PCB Circuit Card Copying

PCB Circuit Card Copying is a process to extract PCB board layout design, gerber file, and schematic diagram out from physical printed circuit board sample, and reverse engineering the electronic circuit board through these documents;

PCB Circuit Card Copying is a process to extract PCB board layout design, gerber file, and schematic diagram out from physical printed circuit board sample, and remanufacture the electronic PCB board through these documents
PCB Circuit Card Copying is a process to extract PCB board layout design, gerber file, and schematic diagram out from physical printed circuit board sample, and remanufacture the electronic PCB board through these documents

An Arc from printed circuit board copying is drawn with the arc-tool. Get there either by selecting it from the Tool palette or by pressing <Key>F8. Press Btn1 to define the starting point for the arc. Drag the mouse towards the desired end point along the path you want the arc to follow.

The outline of the arc that will be created is shown on the screen as you move the mouse. Arcs are always forced to be 90 degrees and have symmetrical length and width ( i.e. they are a quarter circle). The next Btn1 click creates the arc. It will have the same width as new lines (displayed in the status line) and appear on the active layer.

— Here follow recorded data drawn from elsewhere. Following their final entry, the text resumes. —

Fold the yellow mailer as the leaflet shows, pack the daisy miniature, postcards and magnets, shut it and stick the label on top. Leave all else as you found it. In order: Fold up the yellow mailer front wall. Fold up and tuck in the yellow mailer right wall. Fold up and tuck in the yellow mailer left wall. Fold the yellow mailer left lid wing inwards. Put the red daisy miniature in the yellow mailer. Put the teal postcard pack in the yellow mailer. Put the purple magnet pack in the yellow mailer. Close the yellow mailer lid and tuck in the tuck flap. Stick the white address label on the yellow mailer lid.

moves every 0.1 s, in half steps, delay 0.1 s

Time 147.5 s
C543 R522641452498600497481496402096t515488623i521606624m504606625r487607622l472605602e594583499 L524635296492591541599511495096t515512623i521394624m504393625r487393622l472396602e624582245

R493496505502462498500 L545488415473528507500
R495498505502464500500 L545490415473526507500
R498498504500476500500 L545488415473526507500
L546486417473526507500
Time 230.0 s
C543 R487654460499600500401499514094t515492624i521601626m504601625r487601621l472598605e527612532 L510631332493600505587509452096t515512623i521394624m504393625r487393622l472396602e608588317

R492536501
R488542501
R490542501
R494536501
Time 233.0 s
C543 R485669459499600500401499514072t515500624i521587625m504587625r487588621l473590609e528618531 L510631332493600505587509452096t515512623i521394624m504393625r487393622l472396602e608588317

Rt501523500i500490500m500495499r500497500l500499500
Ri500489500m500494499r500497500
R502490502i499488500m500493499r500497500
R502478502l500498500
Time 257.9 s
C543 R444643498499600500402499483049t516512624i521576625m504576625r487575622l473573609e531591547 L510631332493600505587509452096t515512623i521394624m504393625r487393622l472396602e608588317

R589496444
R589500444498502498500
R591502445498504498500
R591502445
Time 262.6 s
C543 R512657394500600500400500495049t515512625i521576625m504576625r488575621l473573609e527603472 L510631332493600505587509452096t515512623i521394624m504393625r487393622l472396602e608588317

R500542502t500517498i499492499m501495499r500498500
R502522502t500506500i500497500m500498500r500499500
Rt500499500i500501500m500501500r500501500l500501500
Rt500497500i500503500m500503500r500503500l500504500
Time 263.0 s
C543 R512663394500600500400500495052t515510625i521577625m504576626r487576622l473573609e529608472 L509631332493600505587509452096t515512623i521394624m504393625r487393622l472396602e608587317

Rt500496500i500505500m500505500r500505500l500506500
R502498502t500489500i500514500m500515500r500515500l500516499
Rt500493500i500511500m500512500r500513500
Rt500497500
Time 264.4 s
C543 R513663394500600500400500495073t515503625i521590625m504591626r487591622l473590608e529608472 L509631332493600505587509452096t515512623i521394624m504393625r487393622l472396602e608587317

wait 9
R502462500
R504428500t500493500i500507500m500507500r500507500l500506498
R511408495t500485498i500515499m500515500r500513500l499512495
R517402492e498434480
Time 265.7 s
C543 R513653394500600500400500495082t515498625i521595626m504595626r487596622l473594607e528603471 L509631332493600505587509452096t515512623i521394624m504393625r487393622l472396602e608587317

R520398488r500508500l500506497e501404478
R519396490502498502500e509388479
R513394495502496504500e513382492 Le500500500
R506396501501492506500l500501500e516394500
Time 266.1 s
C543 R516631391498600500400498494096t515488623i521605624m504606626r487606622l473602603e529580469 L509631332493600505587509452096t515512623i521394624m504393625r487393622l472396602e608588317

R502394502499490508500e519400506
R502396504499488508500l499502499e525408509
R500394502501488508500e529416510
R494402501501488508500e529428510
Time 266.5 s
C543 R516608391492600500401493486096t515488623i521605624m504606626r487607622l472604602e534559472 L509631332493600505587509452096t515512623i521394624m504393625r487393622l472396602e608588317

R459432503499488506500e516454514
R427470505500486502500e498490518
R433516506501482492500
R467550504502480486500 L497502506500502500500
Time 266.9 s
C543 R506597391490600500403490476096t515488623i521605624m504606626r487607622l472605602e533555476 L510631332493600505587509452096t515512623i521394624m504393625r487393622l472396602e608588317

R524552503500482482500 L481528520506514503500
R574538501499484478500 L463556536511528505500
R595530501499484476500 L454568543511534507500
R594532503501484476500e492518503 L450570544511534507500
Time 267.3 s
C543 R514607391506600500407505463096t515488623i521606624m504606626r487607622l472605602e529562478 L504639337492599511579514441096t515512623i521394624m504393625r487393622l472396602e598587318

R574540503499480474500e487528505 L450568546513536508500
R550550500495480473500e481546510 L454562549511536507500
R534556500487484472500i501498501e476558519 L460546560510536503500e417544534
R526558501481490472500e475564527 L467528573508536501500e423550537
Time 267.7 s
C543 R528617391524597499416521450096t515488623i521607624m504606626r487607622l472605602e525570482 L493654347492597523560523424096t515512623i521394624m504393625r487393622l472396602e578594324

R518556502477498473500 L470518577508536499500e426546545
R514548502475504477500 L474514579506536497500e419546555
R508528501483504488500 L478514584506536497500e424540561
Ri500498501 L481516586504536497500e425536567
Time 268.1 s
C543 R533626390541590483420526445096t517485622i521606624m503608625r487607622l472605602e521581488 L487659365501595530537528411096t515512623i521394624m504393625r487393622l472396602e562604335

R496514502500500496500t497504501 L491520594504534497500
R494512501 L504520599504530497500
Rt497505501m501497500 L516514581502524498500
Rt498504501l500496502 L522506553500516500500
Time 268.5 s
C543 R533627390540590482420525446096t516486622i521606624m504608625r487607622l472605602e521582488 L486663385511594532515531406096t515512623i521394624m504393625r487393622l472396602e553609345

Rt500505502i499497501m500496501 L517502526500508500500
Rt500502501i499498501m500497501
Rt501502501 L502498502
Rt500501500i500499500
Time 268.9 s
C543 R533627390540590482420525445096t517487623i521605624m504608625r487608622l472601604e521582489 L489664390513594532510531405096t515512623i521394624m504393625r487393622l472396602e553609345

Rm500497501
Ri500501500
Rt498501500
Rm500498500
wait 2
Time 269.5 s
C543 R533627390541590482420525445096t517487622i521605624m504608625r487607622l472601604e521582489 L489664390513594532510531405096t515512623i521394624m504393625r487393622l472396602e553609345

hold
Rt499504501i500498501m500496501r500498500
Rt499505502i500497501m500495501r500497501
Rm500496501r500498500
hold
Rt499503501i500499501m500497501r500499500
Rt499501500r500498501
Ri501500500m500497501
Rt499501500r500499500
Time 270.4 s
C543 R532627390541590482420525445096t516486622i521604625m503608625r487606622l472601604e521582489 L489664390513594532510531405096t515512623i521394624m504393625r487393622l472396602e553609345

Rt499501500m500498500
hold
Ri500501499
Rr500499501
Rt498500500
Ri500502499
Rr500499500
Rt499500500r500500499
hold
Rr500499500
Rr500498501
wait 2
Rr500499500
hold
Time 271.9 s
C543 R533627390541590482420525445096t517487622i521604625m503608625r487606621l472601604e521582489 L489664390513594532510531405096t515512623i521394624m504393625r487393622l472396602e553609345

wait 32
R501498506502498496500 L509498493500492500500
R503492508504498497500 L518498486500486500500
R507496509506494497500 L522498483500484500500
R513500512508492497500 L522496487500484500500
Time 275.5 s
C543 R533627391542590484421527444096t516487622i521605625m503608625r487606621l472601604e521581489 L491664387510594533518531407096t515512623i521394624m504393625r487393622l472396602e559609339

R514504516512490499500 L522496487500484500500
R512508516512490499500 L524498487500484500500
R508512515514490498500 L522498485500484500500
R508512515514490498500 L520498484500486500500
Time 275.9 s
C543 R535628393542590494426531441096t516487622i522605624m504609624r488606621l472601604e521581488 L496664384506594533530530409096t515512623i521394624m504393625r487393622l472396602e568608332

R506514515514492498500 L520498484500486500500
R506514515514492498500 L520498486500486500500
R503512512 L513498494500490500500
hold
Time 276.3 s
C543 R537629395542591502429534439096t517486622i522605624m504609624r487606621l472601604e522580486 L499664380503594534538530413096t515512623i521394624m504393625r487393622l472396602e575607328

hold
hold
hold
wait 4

The arc leaves the starting point towards the cross hair along the axis whose distance from the cross hair is largest. Normally this means that if you drag along the path you want the arc to follow, you’ll get what you want. If the grid is set to the arc radius after Pcb circuit card reverse engineering, then the two distances will be equal and you won’t be able to get all of the possible directions.

If this is thwarting your desires, reduce the grid spacing (!Shift<Key>G ) and try again for the next task. A polygon is drawn by defining all of its segments as a series of consecutive line segments. If the first point matches a new one and if the number of points is greater than two, then the polygon is closed. Since matching up with the first point may be difficult, you may use Shift<Key>p to close the polygon. The Shift<Key>p won’t work if clipping to 45 degree lines is selected and the final segment cannot match this condition.

I suggest you create simple convex polygons in order to avoid a strong negative impact on the performance of the connection scanning routines. The rectangle-mode is just an easy way to generate rectangular polygons. Polygon-mode also is selected by <Key>F6 whereas rectangle-mode uses <Key>F4.

Pressing a <Btn1> at two locations creates a rectangle by defining two of its corners. <Key>Insert brings you to insert-point-mode which lets you add additional points to an already existing polygon. Single points may be removed by moving the cross hair to them and selecting one of the delete actions (remove-mode, BackSpace, or Delete. This only works if the remaining polygon will still have three or more corners.